Hi, my question is the following :

In EGA IV chapter 16, given $X$ a scheme over $S$, Grothendieck defines first $\Omega^1_{X/S}$, the $O_{X}$-module of the 1-differentials. He then defines the tangent sheaf : $T_{X/S}:= Hom_{O_X} (\Omega^1_{X/S}, O_X)$, which is equal to $Der(O_X, O_X)$. Why, one does not do the opposite and first define $T_{X/S}:=Der(O_X, O_X)$ and then $\Omega^1_{X/S}:=Hom_{O_X} (T_{X/S}, O_X)$ ?

I suspect there are several reasons for this :

1) This new object, whose definition seems to be easier, is maybe less handy to work with.

2) In some important cases, it gives the wrong object

3) Some other philosophical reason

I would like to have the opinion on this question of mathematicians who know more than me geometry and differential forms.


  • 1
    $\begingroup$ You will have to wait for an algebraic geometer to get a precise answer (perhaps you already have one below), but there is good motivation for taking differential forms as more fundamental in differential topology.
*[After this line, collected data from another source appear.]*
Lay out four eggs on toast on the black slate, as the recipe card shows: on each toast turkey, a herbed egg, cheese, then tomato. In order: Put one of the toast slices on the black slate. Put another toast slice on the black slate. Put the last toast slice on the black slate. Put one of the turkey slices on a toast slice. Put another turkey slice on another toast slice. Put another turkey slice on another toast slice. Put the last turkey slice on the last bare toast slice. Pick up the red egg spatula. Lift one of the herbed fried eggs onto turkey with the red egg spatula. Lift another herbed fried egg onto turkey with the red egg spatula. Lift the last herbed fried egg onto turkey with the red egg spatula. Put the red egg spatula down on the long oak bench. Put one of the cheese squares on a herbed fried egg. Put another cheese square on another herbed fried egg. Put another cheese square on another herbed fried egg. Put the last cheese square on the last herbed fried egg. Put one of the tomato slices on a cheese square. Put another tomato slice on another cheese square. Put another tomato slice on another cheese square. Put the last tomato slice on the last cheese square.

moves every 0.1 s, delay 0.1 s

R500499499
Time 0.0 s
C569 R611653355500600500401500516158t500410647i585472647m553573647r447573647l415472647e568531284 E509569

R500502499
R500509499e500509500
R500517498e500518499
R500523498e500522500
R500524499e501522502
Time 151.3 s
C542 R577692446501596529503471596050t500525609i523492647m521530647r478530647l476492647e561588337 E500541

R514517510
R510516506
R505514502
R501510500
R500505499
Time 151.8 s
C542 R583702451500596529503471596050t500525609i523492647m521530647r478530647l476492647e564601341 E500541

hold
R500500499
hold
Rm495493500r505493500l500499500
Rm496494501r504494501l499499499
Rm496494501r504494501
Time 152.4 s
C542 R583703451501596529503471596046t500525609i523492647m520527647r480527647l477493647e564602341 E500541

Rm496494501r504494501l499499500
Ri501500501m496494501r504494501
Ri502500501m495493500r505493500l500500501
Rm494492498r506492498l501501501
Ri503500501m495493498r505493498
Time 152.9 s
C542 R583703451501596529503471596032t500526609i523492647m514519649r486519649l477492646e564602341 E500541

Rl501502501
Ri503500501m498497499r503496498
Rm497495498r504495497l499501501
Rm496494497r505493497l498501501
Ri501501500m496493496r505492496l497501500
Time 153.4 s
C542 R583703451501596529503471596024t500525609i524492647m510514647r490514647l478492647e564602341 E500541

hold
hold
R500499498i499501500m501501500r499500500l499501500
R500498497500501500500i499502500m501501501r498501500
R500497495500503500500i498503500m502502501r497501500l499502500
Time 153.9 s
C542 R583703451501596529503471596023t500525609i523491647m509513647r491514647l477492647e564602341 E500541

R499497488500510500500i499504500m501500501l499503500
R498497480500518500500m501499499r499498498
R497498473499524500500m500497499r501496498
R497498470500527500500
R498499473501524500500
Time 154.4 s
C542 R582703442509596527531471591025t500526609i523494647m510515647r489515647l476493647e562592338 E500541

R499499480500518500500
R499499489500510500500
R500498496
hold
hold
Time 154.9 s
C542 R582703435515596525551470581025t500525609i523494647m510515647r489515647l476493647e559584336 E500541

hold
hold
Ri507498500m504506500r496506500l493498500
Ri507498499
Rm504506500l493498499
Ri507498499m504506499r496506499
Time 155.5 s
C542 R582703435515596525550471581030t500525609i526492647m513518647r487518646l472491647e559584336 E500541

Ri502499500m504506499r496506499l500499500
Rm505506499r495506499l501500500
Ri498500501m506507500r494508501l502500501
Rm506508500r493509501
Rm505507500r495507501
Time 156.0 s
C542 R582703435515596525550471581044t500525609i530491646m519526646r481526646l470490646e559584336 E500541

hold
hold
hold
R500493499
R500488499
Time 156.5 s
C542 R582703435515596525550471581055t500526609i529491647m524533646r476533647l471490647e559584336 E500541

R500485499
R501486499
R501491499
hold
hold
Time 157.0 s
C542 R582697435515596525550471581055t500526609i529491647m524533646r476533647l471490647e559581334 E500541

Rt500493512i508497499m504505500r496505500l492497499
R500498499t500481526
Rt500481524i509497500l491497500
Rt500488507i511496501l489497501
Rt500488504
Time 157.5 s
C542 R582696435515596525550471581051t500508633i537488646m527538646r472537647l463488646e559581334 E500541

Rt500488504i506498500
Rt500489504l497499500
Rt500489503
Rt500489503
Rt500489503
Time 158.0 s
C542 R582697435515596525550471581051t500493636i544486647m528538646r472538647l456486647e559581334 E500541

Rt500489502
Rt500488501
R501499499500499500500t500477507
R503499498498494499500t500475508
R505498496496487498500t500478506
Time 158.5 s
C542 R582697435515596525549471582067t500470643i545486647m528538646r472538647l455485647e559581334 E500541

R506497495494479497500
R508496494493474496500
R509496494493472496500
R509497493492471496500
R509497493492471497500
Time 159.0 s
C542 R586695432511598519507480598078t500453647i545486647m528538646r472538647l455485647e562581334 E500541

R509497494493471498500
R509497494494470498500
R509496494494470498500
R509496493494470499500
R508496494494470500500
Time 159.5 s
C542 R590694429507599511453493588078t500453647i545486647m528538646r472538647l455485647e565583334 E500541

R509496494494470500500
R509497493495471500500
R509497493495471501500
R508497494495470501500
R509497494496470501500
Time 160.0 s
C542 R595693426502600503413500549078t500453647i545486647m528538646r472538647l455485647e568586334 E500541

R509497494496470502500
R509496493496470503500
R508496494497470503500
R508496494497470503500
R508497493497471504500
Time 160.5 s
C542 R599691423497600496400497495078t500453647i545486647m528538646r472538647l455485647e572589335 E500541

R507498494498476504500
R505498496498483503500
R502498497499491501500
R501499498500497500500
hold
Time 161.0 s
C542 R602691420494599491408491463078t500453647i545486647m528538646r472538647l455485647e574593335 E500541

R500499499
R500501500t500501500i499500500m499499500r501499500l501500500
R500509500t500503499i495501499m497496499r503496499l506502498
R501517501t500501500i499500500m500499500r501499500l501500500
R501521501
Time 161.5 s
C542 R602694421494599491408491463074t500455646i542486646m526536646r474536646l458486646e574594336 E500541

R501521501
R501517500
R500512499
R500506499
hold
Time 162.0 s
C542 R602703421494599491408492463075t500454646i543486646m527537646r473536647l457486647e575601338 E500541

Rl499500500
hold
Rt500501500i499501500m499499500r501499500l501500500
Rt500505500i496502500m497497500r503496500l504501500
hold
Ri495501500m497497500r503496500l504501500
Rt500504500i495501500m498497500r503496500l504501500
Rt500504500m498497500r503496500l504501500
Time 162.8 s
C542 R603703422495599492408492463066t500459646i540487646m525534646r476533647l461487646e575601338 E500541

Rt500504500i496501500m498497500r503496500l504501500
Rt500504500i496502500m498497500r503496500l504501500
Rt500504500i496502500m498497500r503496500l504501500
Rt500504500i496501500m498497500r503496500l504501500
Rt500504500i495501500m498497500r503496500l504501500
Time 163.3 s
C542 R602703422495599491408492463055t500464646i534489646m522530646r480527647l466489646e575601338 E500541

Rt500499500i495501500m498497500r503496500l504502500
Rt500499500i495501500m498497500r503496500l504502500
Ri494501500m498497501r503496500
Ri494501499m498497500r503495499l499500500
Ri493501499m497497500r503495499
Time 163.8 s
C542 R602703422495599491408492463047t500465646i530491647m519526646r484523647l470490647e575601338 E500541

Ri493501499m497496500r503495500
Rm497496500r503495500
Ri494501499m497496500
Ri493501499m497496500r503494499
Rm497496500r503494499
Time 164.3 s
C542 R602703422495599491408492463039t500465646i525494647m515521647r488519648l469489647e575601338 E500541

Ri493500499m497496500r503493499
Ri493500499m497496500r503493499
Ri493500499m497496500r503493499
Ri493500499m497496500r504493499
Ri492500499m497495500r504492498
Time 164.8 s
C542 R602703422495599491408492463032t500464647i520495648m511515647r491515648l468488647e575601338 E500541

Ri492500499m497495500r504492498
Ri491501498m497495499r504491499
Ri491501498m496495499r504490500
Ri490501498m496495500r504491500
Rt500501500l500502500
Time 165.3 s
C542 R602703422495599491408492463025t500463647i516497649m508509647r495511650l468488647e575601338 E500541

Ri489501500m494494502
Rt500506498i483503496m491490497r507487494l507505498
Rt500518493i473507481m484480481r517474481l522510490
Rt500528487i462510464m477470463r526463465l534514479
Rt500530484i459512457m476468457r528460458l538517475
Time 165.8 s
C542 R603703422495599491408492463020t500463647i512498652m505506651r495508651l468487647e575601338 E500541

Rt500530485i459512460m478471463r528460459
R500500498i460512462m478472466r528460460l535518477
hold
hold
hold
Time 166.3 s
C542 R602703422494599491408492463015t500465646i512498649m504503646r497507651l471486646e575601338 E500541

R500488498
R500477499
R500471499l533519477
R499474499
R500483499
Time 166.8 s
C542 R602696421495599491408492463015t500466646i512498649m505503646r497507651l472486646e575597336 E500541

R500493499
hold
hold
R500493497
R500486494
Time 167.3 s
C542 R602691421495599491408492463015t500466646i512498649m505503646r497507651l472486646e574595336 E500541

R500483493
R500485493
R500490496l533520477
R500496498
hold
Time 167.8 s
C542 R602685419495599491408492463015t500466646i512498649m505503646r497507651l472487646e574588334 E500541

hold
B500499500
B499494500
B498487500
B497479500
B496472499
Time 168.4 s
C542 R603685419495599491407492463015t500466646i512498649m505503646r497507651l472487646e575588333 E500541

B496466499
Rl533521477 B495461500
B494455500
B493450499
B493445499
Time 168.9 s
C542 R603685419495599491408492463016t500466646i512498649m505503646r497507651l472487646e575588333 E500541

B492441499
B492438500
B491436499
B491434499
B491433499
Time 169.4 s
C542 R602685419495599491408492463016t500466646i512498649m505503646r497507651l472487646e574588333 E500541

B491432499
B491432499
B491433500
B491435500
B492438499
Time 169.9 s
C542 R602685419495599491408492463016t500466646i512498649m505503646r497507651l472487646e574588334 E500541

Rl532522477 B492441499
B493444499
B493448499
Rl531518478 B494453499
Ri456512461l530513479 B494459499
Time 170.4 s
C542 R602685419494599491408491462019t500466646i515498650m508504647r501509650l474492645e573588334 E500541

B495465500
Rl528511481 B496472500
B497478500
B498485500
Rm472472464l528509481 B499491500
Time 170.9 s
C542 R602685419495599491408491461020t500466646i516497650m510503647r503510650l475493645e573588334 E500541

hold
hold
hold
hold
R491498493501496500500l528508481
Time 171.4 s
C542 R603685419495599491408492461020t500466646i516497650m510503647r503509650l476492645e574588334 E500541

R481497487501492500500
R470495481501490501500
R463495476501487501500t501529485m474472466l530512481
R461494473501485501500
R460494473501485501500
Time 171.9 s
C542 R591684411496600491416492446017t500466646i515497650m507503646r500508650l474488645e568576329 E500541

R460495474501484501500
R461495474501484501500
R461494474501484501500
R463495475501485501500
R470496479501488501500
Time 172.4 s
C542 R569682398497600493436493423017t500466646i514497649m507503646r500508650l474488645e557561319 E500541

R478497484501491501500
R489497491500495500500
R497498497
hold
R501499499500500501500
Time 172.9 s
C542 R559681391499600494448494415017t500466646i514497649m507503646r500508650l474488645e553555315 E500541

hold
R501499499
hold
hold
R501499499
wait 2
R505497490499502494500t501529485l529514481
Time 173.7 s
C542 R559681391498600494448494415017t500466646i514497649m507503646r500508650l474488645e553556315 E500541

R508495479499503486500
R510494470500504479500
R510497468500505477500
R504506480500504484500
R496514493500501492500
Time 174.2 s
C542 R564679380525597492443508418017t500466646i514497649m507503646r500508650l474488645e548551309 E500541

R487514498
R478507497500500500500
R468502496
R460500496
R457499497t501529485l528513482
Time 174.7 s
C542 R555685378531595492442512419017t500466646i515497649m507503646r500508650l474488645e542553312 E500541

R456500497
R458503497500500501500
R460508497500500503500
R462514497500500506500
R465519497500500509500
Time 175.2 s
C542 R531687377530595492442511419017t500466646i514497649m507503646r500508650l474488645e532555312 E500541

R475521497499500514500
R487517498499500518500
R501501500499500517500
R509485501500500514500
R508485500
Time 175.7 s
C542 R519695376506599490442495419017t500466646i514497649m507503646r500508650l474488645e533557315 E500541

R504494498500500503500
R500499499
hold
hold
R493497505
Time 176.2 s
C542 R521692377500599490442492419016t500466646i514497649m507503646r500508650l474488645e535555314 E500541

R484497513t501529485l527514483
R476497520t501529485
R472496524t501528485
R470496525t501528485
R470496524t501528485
Specifically, differential forms are easily organized into a cohomology theory while vector fields are not. I suspect, but cannot verify from experience, that one's interest in differential forms on a scheme also stems from their relation to cohomology. $\endgroup$ Jun 3, 2010 at 20:20

3 Answers 3


Unless $X/S$ is smooth, or something close to it, $\Omega_{X/S}^1$ may fail to equal $Hom(T_{X/S},O_X)$. The precise condition should be that $\Omega_{X/S}^1$ is reflexive. So it does appear that differentials are more fundamental.

  • $\begingroup$ I wonder if there are useful conditions for $\Omega^1$ to be reflexive... $\endgroup$ Jun 3, 2010 at 19:36
  • $\begingroup$ Yes, but, in the case $X/S$ not smooth, is $\Omega^1_{X/S}$ useful ? $\endgroup$
    – user2330
    Jun 3, 2010 at 20:07
  • $\begingroup$ I think it's useful, but one has to be more careful with it. $\endgroup$ Jun 3, 2010 at 20:23
  • 3
    $\begingroup$ If $X/S$ is not smooth, it is common to consider the cotangent complex rather than $\Omega^1.$ This is a derived version of Kahler differentials that agrees with $\Omega^1$ if $X/S$ is smooth. You can then define the tangent complex to be the dual of the cotangent complex. On a ring theoretic level, this is related to what's known as Andre-Quillen (co)homology. $\endgroup$ Jun 3, 2010 at 20:40

Dear Nicojo, since you mention philosophical reasons let me remark that, since a scheme $(X,\mathcal O_ X)$ is a locally ringed space, the most primitive concepts should be as close as possible to the data, the (generalized) functions encapsulated in the sheaf $\mathcal O_X$ .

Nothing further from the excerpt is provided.